Before completing the lab, ensure you have:

  • Process Creation Analysis — compared Sysmon Event 1 vs. Windows 4688 for at least 3 events
  • Network Connection Analysis — found Sysmon Event 3 events and identified the connecting process
  • File/Registry Analysis — searched for Event 11 and Event 13 in suspicious locations
  • Visibility Comparison Matrix — completed for all 12 attack techniques
  • CISO Brief — 1-page document with evidence-backed recommendations

Key Takeaways

  • Standard Windows Security logs provide authentication and high-level system events
  • Sysmon adds process command lines, parent-child chains, network connections with process context, file creation, and registry modifications
  • The combination of Windows Security + Sysmon provides near-complete endpoint visibility
  • Process + Network correlation (which program made which connection) is the single most valuable Sysmon capability for SOC analysts
  • Without Sysmon, most fileless malware, living-off-the-land attacks, and lateral movement go undetected

What's Next

You've completed the SIEM Mastery module.
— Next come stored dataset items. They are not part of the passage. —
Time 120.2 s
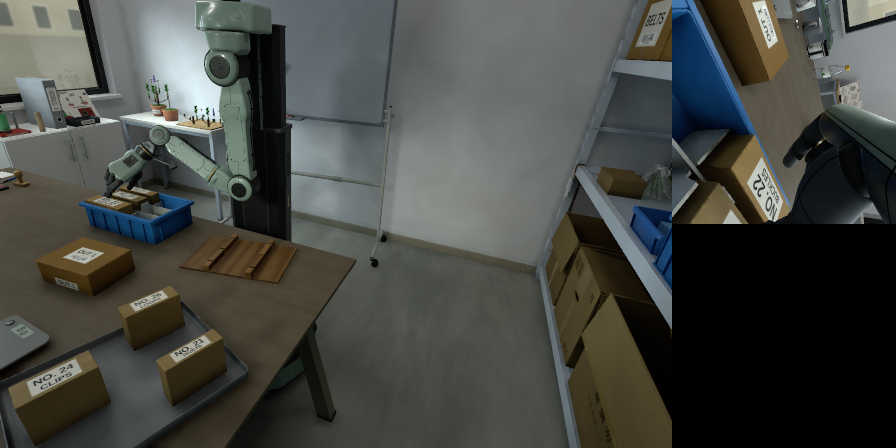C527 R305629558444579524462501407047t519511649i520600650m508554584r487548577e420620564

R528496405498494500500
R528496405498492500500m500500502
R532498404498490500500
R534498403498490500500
In Module 3 — OS Internals, you'll dive deeper into the operating system artifacts that Sysmon monitors — processes, registry, file systems, and event logs — learning to investigate them directly on endpoints.

Lab Challenge: Sysmon Visibility Boost

10 questions · 70% to pass

1

Search for Sysmon Event ID 1 on WIN-SERVER-01. What field contains the full command line including all arguments of the executed process?

2

Sysmon Event ID 3 shows network connections. What critical context does it provide that standard firewall logs do NOT?

3

Compare Windows Event 4688 (Process Creation) with Sysmon Event 1 (Process Creation). Which critical field is available in Sysmon but NOT in standard 4688?

4

You search for Sysmon Event 13 (Registry Value Set) with targetObject containing 'CurrentVersion\Run'. What attack technique does this detect?

5

A Sysmon Event 1 shows: parentImage: 'C:\Program Files\Microsoft Office\WINWORD.EXE', image: 'C:\Windows\System32\cmd.exe'. Why is this parent-child relationship suspicious?

6

Which Sysmon Event ID would detect an attacker using DLL sideloading — placing a malicious DLL in the same directory as a legitimate application?

7

You filter for outbound connections (Event 3, initiated: true) excluding ports 80, 443, and 53. A result shows svchost.exe connecting to an external IP on port 4445. What should you investigate?

8

Sysmon Event 11 (File Created) shows a file created at 'C:\Users\admin\AppData\Local\Temp\update.exe' by the process 'powershell.exe'. What two indicators make this suspicious?

9

Without Sysmon, a 'living-off-the-land' attack using only built-in Windows tools (PowerShell, certutil, bitsadmin) would be nearly invisible. Which Sysmon Event ID is MOST critical for detecting this type of attack?

10

Based on your visibility comparison matrix, how many of the 12 common attack techniques are ONLY detectable with Sysmon (not by Windows Security logs alone)?